I think omitting the hash of the previous block from the explanation is a bad idea even if it makes the answer easier to read. People could be like "Aha" that's where the name blockchain comes from when they read this answer as suggested by @TarandeepGill – Emre Kenci – 2015-04-05T18:48:06.803

@AntonA., I think it's important not to conflate answers that don't necessarily have anything to do with each other. While I agree that this information is useful, the term "blockchain" is not specifically mentioned in the question or my answer. This information my be more useful here: http://ethereum.stackexchange.com/questions/459/what-is-a-blockchain-what-is-the-concept-behind-it

– John Henry – 2017-02-13T16:07:40.687

1

The purpose of solving a 'puzzle' is to (a) delay the mining of the block to avg 10 minutes and (b) to incur real-world costs for mining a block (spending cpu power, thus energy). The costs are there to prevent a Sybil attack (putting many miner machines at work to do a 51% attack).

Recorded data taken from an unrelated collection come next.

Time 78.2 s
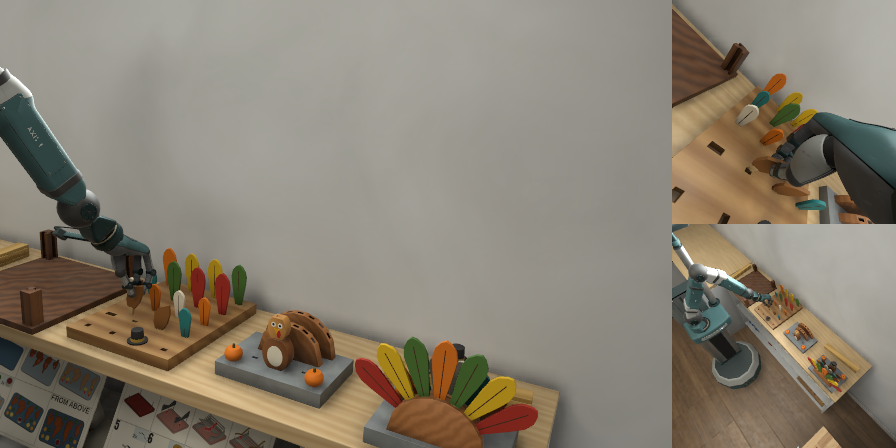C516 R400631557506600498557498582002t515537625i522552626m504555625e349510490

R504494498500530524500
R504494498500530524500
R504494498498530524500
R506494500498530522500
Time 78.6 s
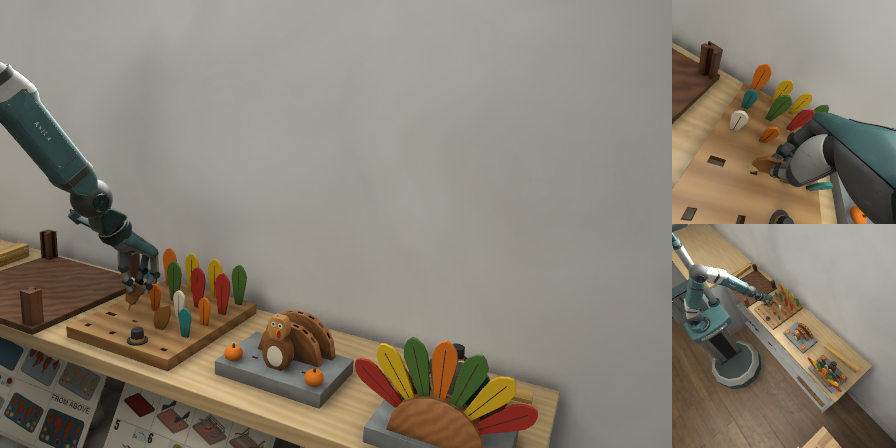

The delay is put in to allow a good block to propagate around the globe to all other miners, without giving the miner who just minted the new block a headstart advantage. For that, the blocktime (10 minutes) needs to be order of magnitudes larger then the propagation delay (a few seconds).

So the kind of puzzle is in a sense irrelevant, it could as well be a giant Sudoku.

0

Any hash is a valid hash. The question is if you're hash meets our criteria. What you hash is actually a couple of things (we'll come back to this) that lined up together make a string that is a string of a specific length. You then hash that entire string. Think of your resulting hash as a number. What we want is that resulting number to be less than a target number. So it's like rolling a billion sided die, and coming up with a number under the target number. That target number is considered "difficulty". As more people are rolling the die, we lower what that target number is to reduce the likelihood any one die-roll will hit.

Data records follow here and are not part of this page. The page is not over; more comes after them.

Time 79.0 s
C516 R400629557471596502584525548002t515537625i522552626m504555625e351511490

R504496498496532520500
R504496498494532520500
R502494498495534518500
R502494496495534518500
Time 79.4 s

So importantly, some of those things that we line up in the string that we hash are things that we're allowed to adjust. Hashing isn't exactly like rolling the die because if we has the same thing over and over we get the same result over and over. However even a minor adjustment in what we hash can have a major impact on what the resulting hash is. The primary item that we can manipulate is called the "nonce". Basically we pick a nonce to use in the string, hash the whole string, and see what we get. If the hash isn't a hit, we modify the nonce and try again. The nonce itself isn't very large so there's a limited number of variations of the nonce that you can try. The next item we can change is a timestamp. We're allowed to wiggle the timestamp too. Every wiggle of the timestamp allows us through the entire set of possible nonce values all over again. We repeat this process of exhausting the nonce possibilities, then wiggling the timestamp over and over until the resulting hash is lower than the difficulty target number.

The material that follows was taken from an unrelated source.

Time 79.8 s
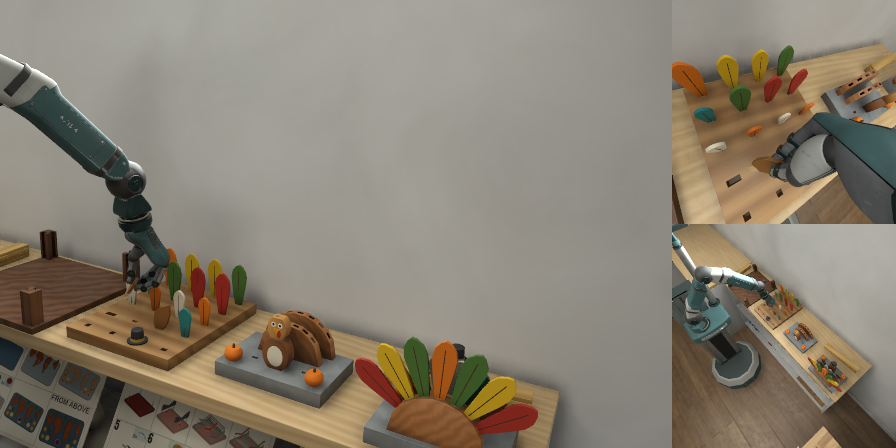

When that happens, we then proclaim to the world that this timestamp plus this nonce works to solve the block. Others validate it to be true and it's added to the block chain. A block is considered "Validated" once it's a certain number of blocks "deep" in the block chain, meaning it's a historical block compared to the current block. Validation is a little bit of a misnomer here because it's not that the block isn't already known to be valid. What we're validating is the proof of work, meaning once that historical block is buried far enough the amount of effort involved to create that history is insurmountable for someone else to try to create a different variation of the history. They would have to create their own version of that block (the only reason being to write in their own version of the transactions, i.e. steal coins) then solve it themselves, then solve the next block and the one after and so on and "catch up" with everybody else. This means they would have to out-race the world in the dice rolling game. Maybe once in the history of the universe someone might get lucky on the nonce with two or three blocks back to back, but with the 120 blocks that most mining pools and exchanges require now? Not going to happen, ever.